10.) Wenn es um Fragen von Forschung und Lehre geht,
brauchen wir mehr Mut zum Risiko
Forschungsgelder werden in
Deutschland überwiegend auf der Basis von langen Anträgen vergeben und Studienordnungen
werden seit neuestem durch zweifelhafte Akkreditierungsagenturen in aufwendigen
Prozeduren evaluiert. Glücklicherweise haben die Deutsche Forschungsgemeinschaft
und verschiedene große Stiftungen in den vergangenen Jahren erkannt, daß
man das Risiko eingehen muß und soll, kluge Forscher auch ohne lange Anträge
zu fördern. Ebenso wird wieder deutlicher, daß eine Universität in aller
Regel bereits akkreditiert ist (im Mittelalter durch den Papst, heute durch den
Staat) und daher Kompetenz genug haben sollte, die Professionalität ihrer Studiengänge
selbst sicherzustellen und zu dokumentieren. Wir brauchen angesichts von immer
länger dauernden Förderverfahren mehr Mut zum Risiko und ein höheres Engagement
bei der Förderung von Individuen. Und angesichts immer ausführlicherer Kontrollen
ist wegen des insgesamt sehr hohen Qualitätsbewußtseins der deutschen Wissenschaft
vonseiten der kontrollierenden Instanzen mehr Gelassenheit und Geduld nötig!
(Ebd., in: Cicero,
November 2009, S. 80).
11.) Die deutsche Universität ist weder »im Kern
gesund« noch »im Kern verrottet«; sie muß erhebliche Probleme
lösen, hat aber auch herausragende Wissenschaftler und engagierte Studierende,
die auf Problemlösungen hoffen lassen
Es gehört zu den absonderlichen
Eigenheiten des Bildungsdiskurses, in gewissen Abständen den Untergang des Abendlandes
anzukündigen oder das Anbrechen des Paradieses für die nähere Zukunft zu prognostizieren.
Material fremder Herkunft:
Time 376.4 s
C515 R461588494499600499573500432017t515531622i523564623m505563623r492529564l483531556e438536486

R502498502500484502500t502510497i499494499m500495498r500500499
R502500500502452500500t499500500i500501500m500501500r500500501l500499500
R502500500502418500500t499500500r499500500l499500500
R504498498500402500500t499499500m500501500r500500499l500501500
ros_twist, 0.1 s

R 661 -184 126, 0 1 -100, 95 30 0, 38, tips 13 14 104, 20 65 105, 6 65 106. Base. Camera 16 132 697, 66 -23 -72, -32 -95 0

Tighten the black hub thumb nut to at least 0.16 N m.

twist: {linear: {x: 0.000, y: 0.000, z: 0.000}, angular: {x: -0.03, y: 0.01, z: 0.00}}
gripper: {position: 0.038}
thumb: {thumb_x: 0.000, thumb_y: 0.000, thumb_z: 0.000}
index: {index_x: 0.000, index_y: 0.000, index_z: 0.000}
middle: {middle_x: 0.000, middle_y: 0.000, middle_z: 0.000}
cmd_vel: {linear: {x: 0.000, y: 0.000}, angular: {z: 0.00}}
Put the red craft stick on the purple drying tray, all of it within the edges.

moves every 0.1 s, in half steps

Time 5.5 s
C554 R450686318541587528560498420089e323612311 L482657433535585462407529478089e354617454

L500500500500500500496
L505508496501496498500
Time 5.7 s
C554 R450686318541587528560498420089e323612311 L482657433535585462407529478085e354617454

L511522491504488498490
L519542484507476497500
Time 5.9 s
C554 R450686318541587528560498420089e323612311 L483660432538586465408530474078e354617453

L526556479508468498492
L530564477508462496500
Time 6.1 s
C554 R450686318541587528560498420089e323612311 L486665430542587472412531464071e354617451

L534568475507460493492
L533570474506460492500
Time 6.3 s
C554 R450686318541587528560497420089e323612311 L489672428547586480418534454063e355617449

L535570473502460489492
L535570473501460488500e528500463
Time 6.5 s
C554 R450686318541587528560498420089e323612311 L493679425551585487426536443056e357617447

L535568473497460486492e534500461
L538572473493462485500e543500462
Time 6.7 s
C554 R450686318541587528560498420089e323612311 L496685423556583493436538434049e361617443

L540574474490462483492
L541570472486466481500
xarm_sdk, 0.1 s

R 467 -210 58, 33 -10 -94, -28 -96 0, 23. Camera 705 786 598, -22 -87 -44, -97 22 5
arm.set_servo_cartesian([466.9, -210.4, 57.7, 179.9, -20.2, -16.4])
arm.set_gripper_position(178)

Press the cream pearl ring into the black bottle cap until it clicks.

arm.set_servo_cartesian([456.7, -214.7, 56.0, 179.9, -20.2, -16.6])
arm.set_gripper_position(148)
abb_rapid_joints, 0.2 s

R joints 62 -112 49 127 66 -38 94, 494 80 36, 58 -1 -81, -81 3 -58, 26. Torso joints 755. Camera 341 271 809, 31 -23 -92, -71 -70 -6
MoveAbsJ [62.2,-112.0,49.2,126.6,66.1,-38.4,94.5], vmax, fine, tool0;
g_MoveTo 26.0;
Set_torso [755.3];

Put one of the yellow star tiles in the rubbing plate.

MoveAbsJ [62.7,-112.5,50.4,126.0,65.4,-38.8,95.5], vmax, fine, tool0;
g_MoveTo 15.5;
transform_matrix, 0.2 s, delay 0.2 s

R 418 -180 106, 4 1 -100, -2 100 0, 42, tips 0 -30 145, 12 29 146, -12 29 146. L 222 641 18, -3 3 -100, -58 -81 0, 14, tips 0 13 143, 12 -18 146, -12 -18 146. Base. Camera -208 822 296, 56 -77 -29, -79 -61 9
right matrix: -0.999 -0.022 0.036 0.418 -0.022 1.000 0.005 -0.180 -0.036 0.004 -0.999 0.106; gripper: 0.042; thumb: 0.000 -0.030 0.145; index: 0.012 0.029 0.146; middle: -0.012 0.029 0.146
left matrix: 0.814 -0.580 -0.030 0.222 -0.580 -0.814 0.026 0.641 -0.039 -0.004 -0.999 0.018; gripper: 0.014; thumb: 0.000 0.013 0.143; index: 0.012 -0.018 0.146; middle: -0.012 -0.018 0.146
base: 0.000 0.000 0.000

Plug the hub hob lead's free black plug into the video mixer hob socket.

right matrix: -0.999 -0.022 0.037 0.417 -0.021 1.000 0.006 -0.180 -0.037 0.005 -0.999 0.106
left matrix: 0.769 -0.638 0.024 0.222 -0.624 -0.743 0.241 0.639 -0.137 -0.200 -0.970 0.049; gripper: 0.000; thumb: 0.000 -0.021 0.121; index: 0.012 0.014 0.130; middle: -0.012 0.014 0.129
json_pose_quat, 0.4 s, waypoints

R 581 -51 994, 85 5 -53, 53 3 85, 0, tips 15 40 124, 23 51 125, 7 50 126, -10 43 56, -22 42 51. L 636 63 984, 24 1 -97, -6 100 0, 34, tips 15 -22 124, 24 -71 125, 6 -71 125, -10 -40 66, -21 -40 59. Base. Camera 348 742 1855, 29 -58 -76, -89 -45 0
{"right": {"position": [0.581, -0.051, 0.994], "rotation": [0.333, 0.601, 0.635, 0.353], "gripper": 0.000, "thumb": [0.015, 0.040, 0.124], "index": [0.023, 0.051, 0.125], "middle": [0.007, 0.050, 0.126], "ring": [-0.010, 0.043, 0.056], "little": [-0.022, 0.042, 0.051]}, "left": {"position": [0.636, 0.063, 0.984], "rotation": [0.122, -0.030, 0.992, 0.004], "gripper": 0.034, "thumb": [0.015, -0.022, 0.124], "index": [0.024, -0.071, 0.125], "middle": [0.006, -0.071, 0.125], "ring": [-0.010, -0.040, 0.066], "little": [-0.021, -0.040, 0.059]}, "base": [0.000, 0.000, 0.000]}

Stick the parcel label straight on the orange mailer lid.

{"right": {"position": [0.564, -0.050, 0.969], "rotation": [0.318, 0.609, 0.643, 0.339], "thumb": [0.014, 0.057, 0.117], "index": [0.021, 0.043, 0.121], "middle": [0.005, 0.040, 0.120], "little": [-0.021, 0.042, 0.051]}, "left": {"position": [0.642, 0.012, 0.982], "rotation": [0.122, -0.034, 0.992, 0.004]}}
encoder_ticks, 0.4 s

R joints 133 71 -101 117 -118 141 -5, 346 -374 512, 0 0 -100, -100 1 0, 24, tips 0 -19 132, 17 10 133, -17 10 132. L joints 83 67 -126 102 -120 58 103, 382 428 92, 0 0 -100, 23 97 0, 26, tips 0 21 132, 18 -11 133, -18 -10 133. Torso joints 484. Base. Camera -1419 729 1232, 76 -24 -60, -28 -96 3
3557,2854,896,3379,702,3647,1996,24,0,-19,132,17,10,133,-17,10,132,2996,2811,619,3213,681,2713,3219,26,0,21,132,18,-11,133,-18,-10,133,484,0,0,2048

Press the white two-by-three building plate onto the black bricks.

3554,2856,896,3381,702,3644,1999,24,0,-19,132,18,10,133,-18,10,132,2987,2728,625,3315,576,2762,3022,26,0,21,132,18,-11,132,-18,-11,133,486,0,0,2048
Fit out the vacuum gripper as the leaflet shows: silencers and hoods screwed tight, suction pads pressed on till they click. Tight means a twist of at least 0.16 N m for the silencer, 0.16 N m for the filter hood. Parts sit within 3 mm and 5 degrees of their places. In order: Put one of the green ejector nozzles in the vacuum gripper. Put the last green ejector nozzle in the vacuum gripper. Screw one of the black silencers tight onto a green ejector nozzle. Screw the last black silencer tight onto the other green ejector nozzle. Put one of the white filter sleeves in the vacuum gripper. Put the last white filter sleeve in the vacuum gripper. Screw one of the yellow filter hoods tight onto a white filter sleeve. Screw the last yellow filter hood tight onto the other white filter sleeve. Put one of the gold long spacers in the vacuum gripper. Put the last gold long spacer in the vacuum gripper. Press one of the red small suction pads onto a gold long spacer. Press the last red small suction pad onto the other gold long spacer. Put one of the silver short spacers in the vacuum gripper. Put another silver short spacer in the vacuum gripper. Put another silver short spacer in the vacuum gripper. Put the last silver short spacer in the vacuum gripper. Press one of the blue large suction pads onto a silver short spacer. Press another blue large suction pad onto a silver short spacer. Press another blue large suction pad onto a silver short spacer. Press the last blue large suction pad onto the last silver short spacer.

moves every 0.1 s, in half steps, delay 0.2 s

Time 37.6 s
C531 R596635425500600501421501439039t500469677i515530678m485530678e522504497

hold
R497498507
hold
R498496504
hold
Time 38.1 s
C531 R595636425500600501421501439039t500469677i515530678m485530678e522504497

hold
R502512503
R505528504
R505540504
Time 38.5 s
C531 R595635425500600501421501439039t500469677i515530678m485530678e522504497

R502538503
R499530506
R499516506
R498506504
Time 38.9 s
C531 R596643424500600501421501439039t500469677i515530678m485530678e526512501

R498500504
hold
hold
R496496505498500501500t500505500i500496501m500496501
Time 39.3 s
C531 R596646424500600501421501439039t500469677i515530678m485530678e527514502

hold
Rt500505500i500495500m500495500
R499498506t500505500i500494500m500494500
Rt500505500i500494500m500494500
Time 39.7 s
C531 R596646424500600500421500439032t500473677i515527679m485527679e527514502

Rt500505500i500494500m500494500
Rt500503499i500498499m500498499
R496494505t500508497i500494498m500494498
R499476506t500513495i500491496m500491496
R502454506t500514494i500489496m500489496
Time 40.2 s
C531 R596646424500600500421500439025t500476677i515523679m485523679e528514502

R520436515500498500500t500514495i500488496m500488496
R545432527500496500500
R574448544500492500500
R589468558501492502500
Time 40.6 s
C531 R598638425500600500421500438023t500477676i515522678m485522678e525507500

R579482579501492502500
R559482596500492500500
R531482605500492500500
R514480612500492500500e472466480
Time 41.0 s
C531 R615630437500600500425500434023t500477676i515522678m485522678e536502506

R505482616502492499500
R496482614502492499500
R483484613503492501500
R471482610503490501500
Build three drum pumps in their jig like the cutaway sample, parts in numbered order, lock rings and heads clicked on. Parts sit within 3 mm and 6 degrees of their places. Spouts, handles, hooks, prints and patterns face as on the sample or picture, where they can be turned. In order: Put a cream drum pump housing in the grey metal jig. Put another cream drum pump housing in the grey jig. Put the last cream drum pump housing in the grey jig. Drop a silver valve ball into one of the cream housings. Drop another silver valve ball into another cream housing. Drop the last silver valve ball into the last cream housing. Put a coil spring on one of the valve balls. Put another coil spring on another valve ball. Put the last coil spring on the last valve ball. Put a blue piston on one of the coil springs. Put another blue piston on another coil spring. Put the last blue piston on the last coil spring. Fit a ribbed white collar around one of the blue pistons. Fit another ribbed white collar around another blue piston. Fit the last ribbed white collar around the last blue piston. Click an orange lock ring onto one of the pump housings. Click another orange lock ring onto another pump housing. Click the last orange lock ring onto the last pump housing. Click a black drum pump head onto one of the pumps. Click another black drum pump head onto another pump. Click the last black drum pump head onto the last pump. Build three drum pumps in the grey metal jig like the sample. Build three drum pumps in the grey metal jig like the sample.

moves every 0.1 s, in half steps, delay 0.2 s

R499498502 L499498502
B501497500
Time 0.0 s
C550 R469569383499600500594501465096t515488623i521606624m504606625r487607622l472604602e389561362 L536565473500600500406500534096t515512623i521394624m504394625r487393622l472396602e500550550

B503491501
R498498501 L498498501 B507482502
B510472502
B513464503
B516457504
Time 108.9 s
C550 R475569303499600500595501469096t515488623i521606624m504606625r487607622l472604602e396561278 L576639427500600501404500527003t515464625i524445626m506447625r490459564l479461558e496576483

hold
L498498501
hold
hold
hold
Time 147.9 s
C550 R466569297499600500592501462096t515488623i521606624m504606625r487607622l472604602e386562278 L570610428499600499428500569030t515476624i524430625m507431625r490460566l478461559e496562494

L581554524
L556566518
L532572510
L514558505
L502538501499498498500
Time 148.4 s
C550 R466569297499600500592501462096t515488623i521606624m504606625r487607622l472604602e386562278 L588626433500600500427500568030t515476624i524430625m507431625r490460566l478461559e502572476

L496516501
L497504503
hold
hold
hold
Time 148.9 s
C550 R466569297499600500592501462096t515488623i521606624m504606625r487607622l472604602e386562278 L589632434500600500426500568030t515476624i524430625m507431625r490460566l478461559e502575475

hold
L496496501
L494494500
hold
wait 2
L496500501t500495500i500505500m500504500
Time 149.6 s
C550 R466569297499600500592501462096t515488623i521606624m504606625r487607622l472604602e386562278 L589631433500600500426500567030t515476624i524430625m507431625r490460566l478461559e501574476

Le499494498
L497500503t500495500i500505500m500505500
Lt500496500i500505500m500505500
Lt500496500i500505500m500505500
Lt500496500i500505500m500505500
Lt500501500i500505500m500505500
Mit Auml;ußerungen im Geiste radikaler Depression oder Pseudotröstungen im Sinne von
schlechter Predigt ist niemandem geholfen. Einige große Wissenschaftspreise für
deutsche Forscher in den vergangenen Jahren, der Exzellenzwettbewerb und die verschiedenen
Programme zur Gewinnung herausragender ausländischer Forscher haben gezeigt, wie
attraktiv deutsche Universitäten trotz aller Probleme nach wie vor sind. Ihre
Studierenden haben keine Probleme, auf der ganzen Welt Studien- und Arbeitsplätze
zu finden. Dieses Potential gilt es zu nutzen und endlich aus den verstaubten,
ideologischen Debatten aufzuwachen und die politischen Zwangsmaßnahmen zu verabschieden.
Die deutsche Universität hat alle Potentiale, aber es gilt, sie zu nutzen!